Remembering the Russian Revolution

Posted by Pete on 7th Nov 2017

"The philosophers have only interpreted the world in various ways; the point, however, is to change it." - Karl Marx


It’s the late 1870s. Imagine Karl Marx sitting by his fireplace on a winter's evening in London.

He’s surrounded by a happy scene of family and friends. His daughters, Eleanor and Laura, sit by the tree laughing at Engels’s stories of his troublesome youth with their dad.

But Karl can’t fully enjoy the festivities. Like Charles Dickens’ Scrooge, he’s haunted this Christmas time. Not by a ghost but by the words I’ve quoted above (which are now inscribed on his tomb at Highgate Cemetery).

Marx is worried about whether he has really changed anything in the world, or merely interpreted it like the philosophers.

Marx's fading dream of radical change 

The quotation is from Marx's 'Theses on Feuerbach', written in 1845. It was a time when everywhere in Europe seemed on the brink of revolution. That year, Engels introduced Marx to the Chartists in England. In 1847, with the old order at breaking point, the two men wrote the 'Communist Manifesto'.

This ferment all came to disappointment, however. The 1848 revolutionary storm that engulfed the old states of Europe – in which Karl Marx and his Communists played a very small role – was over almost as soon as it began.

Governments everywhere put down the uprisings. For the rest of Marx’s life, conservatism dominated the continent. Marx and his comrades hadn’t changed the world.

But conservatism couldn't hold sway forever.

A Marxist Revolution?

Just a few decades after his death, men and women in faraway Russia, inspired and instructed by Karl Marx’s works, put an end to one of the greatest tyrannies of the modern world. They did it 100 years ago today.

Behind the leadership of Vladimir Lenin, the Bolsheviks stormed the Tsar’s Winter Palace and took control of Russia. The Russian workers pulled down a Romanov Dynasty which had abused the people for hundreds of years, and threw up in its place the first socialist government in history.

Above: 1938 celebration of the October Revolution in the USSR

In his life Marx had only been able to dream.

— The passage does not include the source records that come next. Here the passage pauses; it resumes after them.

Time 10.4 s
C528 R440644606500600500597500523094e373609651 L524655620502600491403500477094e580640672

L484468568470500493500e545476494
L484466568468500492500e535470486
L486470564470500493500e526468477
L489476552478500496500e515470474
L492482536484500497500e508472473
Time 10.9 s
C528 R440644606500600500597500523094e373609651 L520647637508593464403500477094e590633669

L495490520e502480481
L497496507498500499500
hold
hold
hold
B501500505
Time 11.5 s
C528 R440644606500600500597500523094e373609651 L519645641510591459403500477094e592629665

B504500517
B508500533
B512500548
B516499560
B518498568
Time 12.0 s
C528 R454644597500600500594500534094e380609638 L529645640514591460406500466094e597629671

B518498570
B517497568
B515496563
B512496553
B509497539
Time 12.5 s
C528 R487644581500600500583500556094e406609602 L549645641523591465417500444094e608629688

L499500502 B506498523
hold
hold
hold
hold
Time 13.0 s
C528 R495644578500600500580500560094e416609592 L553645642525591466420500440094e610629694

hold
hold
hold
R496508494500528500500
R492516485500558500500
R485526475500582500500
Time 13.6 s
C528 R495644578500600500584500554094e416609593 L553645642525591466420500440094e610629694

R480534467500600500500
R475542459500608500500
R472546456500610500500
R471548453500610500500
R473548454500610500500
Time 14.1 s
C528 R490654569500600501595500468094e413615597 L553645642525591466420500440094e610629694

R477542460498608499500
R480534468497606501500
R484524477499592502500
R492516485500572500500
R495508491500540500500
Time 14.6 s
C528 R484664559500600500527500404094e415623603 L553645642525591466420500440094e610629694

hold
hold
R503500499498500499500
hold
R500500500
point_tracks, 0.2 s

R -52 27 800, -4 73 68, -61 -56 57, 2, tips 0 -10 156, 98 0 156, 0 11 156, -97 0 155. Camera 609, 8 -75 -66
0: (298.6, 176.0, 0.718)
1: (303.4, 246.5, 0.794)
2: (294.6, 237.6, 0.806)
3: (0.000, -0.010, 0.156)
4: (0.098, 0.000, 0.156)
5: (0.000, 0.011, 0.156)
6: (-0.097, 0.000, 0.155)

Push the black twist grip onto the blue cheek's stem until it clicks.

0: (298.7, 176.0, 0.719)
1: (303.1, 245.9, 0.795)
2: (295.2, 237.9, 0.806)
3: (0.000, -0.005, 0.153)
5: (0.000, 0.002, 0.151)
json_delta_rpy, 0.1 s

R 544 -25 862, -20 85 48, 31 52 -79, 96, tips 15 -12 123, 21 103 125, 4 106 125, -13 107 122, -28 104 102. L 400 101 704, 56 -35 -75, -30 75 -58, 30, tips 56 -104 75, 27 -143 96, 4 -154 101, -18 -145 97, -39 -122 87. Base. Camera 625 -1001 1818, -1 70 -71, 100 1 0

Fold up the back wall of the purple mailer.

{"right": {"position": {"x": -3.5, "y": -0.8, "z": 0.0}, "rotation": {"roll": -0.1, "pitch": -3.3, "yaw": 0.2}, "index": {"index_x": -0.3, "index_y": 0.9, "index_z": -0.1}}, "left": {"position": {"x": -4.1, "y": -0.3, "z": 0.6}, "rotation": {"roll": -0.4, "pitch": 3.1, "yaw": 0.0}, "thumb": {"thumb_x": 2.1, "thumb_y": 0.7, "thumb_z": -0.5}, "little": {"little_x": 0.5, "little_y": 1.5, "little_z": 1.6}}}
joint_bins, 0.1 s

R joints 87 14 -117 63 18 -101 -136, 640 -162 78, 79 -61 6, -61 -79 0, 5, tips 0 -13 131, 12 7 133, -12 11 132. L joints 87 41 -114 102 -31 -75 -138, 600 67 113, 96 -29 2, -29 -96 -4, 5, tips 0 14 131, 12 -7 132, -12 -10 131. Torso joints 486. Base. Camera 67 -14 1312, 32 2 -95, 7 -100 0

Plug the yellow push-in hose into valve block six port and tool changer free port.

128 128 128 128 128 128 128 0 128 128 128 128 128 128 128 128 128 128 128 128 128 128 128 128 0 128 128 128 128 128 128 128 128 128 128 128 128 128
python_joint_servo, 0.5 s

Lenin had brought those dreams about. And for people like Marx and Lenin who seek a better world, doing is the ideal.

Of course, Lenin is a more controversial figure than Marx. In history – including radical history – that’s usually what happens when someone drops their pen and walks onto the stage. Doing things is messy and flawed because people are messy and flawed.

The 'October Revolution' was not without drawbacks and should be treated critically - the repression of rival parties, the execution of the Tsar and his family. And when Stalin took control after Lenin’s death, the country fell from the high hopes of 1917 and fell hard.

Marx and Lenin would have been angry to see their names attached to the brutal totalitarianism that followed.

But before then, Revolutionary Russia had struck some real blows for progress.

A history tainted 

Russian conscripts were pulled out of the bloodbath of the First World War. Economic reforms were implemented. Homosexuality was legalised, a full fifty years before Britain.

Imperialism was denounced. So was racism: my great-grandparents fled the anti-Semitic pogroms organised by the Tsars around 1900. They would have been welcomed by Lenin’s Soviet Union. Lenin himself was part-Jewish, and so were a lot of other Bolsheviks like Leon Trotsky. For the first time, Russia became a place where Russian Jews were treated as just Russians.

And what's with the whole 'October Revolution' thing being celebrated in November? The Bolsheviks were the ones to finally switch Russia's calendar to the Gregorian version in use in Western Europe. Progress!

Whatever came afterwards, the Revolution's achievements should be respected. And the memory of those heady days, when the power of the people overcame the power of the palaces, has inspired many a radical since.

If he’d lived to see Christmas 1917 I think it’s safe to say that Marx, with a close eye on Russia, would have been excited about the New Year. He was going to change the world after all.